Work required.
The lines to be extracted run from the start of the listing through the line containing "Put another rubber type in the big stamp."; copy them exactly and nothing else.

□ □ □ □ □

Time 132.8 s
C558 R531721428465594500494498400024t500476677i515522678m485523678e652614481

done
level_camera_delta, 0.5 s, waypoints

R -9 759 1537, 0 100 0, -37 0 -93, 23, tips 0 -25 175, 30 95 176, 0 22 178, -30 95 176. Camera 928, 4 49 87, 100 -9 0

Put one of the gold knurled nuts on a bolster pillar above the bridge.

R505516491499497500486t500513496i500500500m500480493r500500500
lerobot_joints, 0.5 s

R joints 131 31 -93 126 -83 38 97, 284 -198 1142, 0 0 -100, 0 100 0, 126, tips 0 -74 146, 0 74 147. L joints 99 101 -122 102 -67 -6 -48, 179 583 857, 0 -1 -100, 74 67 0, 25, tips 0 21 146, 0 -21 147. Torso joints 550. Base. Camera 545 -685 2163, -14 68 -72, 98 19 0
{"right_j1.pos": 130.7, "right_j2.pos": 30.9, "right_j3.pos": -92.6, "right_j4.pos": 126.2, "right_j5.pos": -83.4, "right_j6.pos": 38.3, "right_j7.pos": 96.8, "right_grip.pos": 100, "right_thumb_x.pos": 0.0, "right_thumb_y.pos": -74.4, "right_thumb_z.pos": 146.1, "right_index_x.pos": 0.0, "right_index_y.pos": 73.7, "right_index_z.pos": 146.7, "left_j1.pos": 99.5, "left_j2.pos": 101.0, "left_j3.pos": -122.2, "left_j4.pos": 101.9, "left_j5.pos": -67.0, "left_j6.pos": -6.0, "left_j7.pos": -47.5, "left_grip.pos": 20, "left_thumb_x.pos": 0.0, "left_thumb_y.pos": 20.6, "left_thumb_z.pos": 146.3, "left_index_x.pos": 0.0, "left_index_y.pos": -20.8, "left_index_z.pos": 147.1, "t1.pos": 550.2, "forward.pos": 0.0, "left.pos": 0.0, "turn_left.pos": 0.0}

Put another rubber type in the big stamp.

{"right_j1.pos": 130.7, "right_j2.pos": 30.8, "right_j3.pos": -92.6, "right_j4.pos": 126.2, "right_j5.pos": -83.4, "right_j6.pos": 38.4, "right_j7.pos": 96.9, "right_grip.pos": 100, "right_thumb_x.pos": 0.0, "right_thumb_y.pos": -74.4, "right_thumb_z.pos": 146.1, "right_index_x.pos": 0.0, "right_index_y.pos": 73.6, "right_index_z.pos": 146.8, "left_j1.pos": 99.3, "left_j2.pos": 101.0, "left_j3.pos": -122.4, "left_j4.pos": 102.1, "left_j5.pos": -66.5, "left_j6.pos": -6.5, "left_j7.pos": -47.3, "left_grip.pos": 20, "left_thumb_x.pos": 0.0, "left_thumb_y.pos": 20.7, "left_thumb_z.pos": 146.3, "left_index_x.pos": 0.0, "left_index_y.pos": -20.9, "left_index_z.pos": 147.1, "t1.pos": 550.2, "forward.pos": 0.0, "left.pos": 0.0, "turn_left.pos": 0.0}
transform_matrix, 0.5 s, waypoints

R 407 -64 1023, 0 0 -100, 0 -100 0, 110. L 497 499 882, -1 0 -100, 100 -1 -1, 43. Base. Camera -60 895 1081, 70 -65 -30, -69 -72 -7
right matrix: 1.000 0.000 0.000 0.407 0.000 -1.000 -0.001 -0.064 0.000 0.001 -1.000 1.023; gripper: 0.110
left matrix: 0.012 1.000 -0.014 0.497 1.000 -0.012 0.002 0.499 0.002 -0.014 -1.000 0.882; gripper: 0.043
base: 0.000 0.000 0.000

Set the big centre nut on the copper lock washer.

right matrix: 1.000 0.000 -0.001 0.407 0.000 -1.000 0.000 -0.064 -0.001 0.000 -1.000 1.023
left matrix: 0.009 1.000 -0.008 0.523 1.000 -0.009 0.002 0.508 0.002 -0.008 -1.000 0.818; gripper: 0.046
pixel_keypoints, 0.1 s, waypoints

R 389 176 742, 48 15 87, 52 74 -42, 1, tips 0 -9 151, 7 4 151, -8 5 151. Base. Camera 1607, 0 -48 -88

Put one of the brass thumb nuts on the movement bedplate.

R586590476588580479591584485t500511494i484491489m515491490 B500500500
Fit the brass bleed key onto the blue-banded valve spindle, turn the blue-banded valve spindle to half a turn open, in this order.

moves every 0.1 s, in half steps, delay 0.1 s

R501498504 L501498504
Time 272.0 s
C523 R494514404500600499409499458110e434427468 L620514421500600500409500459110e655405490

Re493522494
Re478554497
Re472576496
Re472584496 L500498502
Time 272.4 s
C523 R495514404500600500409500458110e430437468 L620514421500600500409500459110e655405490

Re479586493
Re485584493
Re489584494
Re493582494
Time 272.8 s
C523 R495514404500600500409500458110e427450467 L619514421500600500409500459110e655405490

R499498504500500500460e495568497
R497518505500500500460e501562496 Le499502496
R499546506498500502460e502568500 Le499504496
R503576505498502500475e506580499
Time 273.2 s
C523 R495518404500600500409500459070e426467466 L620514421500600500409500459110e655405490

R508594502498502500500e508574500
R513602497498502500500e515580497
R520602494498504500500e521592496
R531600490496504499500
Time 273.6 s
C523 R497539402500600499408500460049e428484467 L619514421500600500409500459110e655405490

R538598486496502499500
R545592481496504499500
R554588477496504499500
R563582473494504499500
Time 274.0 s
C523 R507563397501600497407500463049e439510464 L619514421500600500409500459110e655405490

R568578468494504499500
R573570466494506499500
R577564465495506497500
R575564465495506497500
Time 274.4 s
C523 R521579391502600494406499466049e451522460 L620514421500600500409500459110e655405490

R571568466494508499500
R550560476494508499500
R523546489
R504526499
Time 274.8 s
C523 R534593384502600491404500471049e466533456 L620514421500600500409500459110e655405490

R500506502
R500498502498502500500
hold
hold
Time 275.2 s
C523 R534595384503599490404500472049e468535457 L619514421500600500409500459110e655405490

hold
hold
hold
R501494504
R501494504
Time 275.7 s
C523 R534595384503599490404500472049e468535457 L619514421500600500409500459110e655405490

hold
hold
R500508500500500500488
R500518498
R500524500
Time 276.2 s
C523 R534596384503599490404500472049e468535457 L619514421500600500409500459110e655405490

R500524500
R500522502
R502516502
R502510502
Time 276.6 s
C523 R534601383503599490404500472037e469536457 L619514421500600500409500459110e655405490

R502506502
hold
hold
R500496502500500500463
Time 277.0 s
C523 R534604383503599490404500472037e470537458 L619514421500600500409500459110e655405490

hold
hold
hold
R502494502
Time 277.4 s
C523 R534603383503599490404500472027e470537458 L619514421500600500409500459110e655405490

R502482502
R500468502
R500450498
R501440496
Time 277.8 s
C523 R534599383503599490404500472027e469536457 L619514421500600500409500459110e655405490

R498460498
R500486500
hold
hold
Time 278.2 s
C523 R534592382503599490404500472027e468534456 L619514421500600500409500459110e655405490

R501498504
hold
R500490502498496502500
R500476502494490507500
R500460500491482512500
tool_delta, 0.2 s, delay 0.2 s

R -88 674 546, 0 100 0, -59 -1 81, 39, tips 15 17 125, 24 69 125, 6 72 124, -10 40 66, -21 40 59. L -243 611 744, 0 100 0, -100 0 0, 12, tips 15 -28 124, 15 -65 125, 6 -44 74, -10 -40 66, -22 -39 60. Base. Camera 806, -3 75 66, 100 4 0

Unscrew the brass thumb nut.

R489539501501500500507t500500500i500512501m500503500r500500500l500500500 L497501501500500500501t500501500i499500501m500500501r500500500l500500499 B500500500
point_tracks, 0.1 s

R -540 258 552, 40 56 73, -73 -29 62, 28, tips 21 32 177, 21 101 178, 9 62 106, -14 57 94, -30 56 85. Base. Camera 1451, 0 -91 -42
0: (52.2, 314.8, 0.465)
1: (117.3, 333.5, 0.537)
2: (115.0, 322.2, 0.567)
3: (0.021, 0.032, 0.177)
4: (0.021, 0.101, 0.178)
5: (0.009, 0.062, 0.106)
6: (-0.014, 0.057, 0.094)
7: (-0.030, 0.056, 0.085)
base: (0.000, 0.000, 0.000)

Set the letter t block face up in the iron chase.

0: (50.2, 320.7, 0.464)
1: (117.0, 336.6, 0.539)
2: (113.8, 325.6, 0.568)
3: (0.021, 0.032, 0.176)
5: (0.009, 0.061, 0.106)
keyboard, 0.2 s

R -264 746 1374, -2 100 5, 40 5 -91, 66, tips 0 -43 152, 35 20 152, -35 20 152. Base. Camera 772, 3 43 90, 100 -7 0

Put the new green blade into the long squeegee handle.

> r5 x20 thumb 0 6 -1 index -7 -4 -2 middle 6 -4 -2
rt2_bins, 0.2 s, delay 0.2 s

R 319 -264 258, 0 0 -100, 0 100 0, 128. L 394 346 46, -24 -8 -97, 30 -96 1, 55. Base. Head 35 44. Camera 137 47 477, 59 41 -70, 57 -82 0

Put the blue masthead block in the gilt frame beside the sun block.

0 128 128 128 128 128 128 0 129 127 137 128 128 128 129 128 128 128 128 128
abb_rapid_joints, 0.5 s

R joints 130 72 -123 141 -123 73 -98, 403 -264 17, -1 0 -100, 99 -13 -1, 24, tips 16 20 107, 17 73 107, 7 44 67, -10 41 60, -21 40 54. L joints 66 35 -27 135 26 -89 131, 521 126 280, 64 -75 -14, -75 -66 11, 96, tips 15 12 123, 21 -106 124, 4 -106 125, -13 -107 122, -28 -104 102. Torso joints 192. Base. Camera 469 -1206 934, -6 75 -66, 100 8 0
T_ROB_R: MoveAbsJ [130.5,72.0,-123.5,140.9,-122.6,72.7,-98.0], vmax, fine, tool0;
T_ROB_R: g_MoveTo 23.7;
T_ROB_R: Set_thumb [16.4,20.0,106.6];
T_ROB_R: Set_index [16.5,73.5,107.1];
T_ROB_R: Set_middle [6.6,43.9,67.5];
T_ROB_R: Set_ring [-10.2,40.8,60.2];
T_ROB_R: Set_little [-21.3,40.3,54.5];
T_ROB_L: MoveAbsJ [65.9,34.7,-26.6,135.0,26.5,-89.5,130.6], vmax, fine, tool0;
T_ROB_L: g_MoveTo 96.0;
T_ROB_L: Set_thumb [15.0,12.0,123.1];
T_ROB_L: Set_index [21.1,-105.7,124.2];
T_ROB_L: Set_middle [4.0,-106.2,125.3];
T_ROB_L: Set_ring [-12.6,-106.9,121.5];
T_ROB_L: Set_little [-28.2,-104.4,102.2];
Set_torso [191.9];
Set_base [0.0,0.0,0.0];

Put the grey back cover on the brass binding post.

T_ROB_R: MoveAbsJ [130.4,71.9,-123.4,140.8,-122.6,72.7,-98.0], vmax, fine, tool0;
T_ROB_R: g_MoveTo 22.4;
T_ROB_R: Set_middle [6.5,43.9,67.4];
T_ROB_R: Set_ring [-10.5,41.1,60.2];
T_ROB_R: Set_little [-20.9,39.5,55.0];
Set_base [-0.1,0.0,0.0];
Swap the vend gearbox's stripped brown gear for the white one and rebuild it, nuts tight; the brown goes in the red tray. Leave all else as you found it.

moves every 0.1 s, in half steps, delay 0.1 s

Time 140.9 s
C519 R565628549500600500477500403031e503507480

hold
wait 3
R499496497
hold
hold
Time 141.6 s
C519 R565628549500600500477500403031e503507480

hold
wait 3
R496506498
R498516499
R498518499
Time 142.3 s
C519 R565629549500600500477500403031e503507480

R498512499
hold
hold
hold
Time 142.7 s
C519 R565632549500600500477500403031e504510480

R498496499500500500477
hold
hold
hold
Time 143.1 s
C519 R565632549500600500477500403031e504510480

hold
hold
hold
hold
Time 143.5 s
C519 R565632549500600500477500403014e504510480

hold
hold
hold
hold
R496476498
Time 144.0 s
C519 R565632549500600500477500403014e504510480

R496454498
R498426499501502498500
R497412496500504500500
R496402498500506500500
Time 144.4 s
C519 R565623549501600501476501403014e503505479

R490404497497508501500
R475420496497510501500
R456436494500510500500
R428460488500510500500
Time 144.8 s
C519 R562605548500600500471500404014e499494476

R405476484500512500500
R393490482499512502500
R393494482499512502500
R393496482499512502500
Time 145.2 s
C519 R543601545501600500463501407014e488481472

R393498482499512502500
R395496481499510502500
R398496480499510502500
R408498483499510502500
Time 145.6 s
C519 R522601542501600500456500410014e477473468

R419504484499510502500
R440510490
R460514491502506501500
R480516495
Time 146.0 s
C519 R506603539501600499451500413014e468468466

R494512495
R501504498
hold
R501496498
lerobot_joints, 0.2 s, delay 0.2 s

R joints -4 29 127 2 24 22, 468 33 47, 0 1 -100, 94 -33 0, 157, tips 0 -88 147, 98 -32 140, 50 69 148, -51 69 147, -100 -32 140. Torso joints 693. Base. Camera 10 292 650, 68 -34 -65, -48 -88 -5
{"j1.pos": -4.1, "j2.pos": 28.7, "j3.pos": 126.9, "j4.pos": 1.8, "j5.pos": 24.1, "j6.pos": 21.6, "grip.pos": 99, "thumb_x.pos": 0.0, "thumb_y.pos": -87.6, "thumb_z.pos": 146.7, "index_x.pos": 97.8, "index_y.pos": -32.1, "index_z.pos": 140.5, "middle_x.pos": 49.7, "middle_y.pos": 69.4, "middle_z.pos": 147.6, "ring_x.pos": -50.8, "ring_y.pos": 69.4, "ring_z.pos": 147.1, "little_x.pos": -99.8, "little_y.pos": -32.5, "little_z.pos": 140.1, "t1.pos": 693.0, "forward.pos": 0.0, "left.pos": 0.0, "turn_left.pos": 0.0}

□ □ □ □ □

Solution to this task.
Time 132.8 s
C558 R531721428465594500494498400024t500476677i515522678m485523678e652614481

done
level_camera_delta, 0.5 s, waypoints

R -9 759 1537, 0 100 0, -37 0 -93, 23, tips 0 -25 175, 30 95 176, 0 22 178, -30 95 176. Camera 928, 4 49 87, 100 -9 0

Put one of the gold knurled nuts on a bolster pillar above the bridge.

R505516491499497500486t500513496i500500500m500480493r500500500
lerobot_joints, 0.5 s

R joints 131 31 -93 126 -83 38 97, 284 -198 1142, 0 0 -100, 0 100 0, 126, tips 0 -74 146, 0 74 147. L joints 99 101 -122 102 -67 -6 -48, 179 583 857, 0 -1 -100, 74 67 0, 25, tips 0 21 146, 0 -21 147. Torso joints 550. Base. Camera 545 -685 2163, -14 68 -72, 98 19 0
{"right_j1.pos": 130.7, "right_j2.pos": 30.9, "right_j3.pos": -92.6, "right_j4.pos": 126.2, "right_j5.pos": -83.4, "right_j6.pos": 38.3, "right_j7.pos": 96.8, "right_grip.pos": 100, "right_thumb_x.pos": 0.0, "right_thumb_y.pos": -74.4, "right_thumb_z.pos": 146.1, "right_index_x.pos": 0.0, "right_index_y.pos": 73.7, "right_index_z.pos": 146.7, "left_j1.pos": 99.5, "left_j2.pos": 101.0, "left_j3.pos": -122.2, "left_j4.pos": 101.9, "left_j5.pos": -67.0, "left_j6.pos": -6.0, "left_j7.pos": -47.5, "left_grip.pos": 20, "left_thumb_x.pos": 0.0, "left_thumb_y.pos": 20.6, "left_thumb_z.pos": 146.3, "left_index_x.pos": 0.0, "left_index_y.pos": -20.8, "left_index_z.pos": 147.1, "t1.pos": 550.2, "forward.pos": 0.0, "left.pos": 0.0, "turn_left.pos": 0.0}

Put another rubber type in the big stamp.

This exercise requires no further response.